The final thought I had (after moving through the emotional spectrum of anxiety, stupidity, embarrassment and resignation) was somewhat more outwardly directed.  I finally started to wonder just what it must feel like to actually BE one of the Geniuses in the Genius Bar in the Apple Store.  And then, specifically, what it must feel like to be one of the Geniuses in the Genius Bar in the Apple Store in San Francisco, center of the white-hot tech universe.  I already talked in a previous blog about how the tecchie gadzillionaire overachieving twenty-somethings and app developers can make the rest of us non-techhie mere mortals feel like under-achieving has-beens (http://sazzinthecity.blogspot.com/2012/11/the-occasional-trials-of-working-in.html), but I wondered what it must feel like to be publicly labeled a "Genius" in a town full of computing wunderkinds and trailblazers.   I wonder whether the potential feelings of superiority a Genius may feel over a techhie numpty like me may get overshadowed by feelings of inadequacy they would have about themselves in a self-imagined conversation with such technological titans (ie if you're such a genius, why didn't you invent Lyft or Dropbox and make millions and millions of dollars?  If you're such a genius, why are you still working in a shop?").  And so, just for a fleeting moment, I felt something close to empathy for the Genius - and then, as quickly as the average brand lifecycle of the latest iPhone, it was gone again.

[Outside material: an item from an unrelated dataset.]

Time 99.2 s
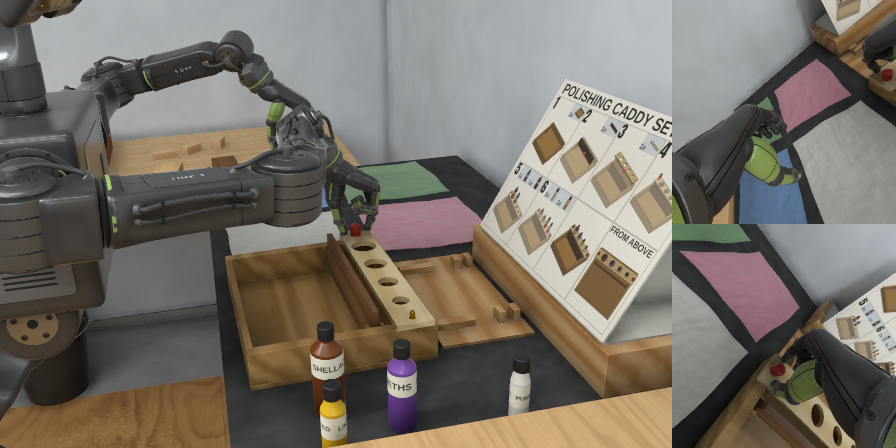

Time for me and my Blackberry to get out of there...

Saturday, March 16, 2013

I AM The Biggest Loser!
Greetings, blog watchers!  Ahhh....now this is going to be rather amusing for you all.  You should get a kick out of this one.

Following my return trip from Maui last week, I had a couple of days in San Francisco (sleep in my own bed!!  do my laundry!  think about doing my taxes!   procrastinate about doing my taxes!   fail to take my dry cleaning to the front desk!  and so much more to get round to doing later!) before heading off for a very quick 2 day trip to Chicago for market research.  Fly out Weds, fly back Thursday night.

The flight was good (I got complementary upgrades both ways - yey for 1K!), the market research was excellent (the folk doing the research were SERIOUS geniuses - absolutely amazing) and Chicago was FECKING FREEZING!!!  Holy crap.  As I was only going to be in the city just long enough for Jack Bauer to find and disarm a complex nuclear terrorist organization, I hadn't packed my full-on winter gear - i had my long puffy coat, but no gloves, scarf or hat with flappy ears.  Which, as I stood outside the W Hotel, Thursday morning, in a line of 10 people waiting for a cab in the 35 degree cold, I reflected may not have been the best laid mouse plan.  By the time a cab finally rocked up, I was a human popsicle - ironically, my destination was less than a mile away so I could probably have walked it and been a whole lot warmer.  Or I'd walk it with the assistance of Blackberry maps, get horribly lost and then my frozen body would lay undiscovered til the Spring thaw.

So, a cab was probably still a better option.

Anyway, melodrama aside, I got back around 1am Friday morning, ready to then head off to Sacramento late Friday afternoon as I had been convinced (not sure when this happened or how) to take part in The St Paddy's Day Biggest Loser's 5k run/walk event!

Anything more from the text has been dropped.